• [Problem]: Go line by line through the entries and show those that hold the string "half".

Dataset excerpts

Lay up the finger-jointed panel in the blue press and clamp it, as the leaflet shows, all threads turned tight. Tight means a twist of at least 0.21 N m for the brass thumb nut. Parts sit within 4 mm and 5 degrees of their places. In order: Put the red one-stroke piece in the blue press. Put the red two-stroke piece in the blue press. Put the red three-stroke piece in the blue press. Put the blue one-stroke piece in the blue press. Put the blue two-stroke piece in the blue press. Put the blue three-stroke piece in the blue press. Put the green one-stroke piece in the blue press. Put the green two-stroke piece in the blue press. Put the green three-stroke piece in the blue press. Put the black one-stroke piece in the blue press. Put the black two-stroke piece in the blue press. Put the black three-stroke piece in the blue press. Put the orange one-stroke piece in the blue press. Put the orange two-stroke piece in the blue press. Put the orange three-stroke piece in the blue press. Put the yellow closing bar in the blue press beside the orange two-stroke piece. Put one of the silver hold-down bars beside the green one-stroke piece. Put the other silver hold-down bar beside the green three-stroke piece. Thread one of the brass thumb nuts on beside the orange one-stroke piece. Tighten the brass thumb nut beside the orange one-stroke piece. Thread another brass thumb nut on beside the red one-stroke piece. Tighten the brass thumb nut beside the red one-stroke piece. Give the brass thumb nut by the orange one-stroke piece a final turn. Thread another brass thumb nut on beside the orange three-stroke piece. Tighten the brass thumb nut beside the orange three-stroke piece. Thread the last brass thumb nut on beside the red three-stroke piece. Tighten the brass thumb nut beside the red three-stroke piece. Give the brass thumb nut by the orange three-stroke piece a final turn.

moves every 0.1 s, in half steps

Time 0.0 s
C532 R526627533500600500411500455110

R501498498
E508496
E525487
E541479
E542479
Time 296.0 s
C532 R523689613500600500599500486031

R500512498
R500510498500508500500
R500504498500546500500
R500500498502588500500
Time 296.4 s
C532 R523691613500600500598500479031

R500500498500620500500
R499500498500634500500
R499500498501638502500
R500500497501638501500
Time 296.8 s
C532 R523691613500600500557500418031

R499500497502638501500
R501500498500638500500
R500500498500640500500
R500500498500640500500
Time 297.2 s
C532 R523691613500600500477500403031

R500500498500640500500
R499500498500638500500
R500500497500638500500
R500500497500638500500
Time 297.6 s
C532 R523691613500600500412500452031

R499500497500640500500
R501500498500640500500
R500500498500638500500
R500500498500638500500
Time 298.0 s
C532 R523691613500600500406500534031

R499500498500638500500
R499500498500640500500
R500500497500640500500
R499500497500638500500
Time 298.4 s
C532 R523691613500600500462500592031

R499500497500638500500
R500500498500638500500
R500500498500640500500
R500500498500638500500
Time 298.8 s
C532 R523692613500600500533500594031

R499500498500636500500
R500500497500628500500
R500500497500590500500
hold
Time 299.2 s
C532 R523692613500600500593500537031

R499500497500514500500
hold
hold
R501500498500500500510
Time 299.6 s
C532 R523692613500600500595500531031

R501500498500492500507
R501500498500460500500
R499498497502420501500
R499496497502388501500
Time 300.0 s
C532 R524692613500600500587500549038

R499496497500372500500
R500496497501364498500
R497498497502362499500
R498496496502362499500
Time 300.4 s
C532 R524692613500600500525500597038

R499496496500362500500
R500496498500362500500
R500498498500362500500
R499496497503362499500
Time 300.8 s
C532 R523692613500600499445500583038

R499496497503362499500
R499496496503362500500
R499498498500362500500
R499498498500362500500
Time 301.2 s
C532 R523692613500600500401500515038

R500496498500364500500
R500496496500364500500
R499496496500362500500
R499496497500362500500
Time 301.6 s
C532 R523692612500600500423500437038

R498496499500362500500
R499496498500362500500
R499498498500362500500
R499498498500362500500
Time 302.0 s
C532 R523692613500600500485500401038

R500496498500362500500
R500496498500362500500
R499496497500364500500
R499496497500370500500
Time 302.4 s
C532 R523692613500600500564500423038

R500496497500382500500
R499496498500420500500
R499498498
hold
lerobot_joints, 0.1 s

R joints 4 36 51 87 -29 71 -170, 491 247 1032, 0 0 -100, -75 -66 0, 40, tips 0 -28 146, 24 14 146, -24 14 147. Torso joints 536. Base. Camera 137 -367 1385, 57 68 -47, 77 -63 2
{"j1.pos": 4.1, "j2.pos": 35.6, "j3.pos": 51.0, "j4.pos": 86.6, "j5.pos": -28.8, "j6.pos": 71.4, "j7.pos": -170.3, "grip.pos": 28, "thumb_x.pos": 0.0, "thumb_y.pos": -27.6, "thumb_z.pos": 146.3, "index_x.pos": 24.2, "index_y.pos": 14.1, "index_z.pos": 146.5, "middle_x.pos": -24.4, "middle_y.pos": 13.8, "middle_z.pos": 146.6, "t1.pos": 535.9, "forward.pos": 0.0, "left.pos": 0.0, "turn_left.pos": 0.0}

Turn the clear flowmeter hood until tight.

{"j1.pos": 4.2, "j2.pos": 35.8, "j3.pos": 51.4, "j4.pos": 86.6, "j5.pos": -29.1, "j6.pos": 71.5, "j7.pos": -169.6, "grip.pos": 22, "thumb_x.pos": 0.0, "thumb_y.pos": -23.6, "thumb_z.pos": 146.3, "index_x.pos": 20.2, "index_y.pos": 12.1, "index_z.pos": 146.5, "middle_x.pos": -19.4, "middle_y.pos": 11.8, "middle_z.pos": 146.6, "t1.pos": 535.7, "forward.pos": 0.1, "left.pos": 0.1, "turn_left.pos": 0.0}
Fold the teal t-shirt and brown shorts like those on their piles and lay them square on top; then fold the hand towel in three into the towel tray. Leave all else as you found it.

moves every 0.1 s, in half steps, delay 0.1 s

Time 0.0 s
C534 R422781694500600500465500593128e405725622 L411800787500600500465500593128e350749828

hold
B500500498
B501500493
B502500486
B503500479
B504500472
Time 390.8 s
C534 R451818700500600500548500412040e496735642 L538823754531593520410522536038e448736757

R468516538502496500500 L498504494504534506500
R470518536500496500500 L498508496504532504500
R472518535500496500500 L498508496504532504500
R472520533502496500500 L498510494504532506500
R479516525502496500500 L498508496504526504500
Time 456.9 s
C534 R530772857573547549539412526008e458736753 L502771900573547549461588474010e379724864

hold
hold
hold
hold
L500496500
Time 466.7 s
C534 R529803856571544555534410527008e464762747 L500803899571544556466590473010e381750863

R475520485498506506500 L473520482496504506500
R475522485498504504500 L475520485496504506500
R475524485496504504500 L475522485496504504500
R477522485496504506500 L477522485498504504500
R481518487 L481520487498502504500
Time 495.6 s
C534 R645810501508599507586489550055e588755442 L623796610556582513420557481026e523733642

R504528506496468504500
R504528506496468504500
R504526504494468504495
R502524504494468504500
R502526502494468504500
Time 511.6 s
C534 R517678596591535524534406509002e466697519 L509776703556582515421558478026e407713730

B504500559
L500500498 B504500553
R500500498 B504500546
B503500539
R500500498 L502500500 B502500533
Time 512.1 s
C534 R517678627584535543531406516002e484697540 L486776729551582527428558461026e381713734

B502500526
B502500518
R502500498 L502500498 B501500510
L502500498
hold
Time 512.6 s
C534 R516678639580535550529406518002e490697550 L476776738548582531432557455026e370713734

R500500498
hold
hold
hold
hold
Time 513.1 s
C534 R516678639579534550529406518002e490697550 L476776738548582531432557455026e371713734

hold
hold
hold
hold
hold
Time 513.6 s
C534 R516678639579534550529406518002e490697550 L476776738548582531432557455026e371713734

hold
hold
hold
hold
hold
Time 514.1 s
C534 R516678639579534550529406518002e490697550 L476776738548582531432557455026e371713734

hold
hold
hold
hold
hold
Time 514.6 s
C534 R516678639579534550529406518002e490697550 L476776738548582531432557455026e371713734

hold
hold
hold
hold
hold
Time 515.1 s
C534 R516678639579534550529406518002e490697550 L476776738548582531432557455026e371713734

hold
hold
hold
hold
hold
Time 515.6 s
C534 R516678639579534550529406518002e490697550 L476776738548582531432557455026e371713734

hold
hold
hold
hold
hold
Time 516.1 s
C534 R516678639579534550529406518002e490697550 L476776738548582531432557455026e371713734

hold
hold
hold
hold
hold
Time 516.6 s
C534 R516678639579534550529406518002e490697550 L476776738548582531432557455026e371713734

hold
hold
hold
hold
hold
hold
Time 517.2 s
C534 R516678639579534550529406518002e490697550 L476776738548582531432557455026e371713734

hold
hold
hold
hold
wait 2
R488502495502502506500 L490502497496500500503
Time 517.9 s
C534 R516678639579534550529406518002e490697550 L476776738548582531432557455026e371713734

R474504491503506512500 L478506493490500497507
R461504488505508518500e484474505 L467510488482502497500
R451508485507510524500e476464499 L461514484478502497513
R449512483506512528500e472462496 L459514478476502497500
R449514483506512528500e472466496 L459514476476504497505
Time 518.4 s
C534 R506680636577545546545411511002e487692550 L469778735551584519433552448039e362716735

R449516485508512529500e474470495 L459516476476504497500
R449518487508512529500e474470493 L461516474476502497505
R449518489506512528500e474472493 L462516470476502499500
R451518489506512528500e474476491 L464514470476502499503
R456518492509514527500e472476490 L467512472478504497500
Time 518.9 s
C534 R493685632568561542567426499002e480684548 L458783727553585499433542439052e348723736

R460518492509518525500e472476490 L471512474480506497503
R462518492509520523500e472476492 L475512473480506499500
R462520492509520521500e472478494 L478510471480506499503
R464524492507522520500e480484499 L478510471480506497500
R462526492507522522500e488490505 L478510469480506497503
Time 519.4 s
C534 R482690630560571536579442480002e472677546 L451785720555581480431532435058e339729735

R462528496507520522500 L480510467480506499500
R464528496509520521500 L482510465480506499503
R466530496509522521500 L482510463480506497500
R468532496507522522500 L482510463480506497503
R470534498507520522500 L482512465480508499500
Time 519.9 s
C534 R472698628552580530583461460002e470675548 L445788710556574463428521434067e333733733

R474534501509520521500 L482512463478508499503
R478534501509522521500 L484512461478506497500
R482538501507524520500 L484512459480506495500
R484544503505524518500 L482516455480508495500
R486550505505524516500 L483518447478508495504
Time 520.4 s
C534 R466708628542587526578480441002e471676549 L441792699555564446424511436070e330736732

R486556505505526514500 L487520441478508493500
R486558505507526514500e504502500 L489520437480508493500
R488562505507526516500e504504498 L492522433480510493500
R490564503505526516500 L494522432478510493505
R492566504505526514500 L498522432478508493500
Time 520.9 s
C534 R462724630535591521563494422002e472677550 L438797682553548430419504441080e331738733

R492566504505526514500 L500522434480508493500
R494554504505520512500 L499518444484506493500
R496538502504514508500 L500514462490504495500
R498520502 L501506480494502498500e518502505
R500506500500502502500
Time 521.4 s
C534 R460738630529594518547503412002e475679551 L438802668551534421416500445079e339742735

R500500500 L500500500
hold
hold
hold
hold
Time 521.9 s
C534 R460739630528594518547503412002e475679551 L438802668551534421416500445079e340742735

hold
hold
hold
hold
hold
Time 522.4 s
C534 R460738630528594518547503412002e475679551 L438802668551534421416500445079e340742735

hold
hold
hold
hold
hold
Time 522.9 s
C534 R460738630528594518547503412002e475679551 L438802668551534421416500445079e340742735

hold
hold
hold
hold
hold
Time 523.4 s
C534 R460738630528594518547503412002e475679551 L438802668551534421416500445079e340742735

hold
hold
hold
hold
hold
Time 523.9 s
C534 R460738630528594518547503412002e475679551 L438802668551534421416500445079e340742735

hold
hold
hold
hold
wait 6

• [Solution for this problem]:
moves every 0.1 s, in half steps
moves every 0.1 s, in half steps, delay 0.1 s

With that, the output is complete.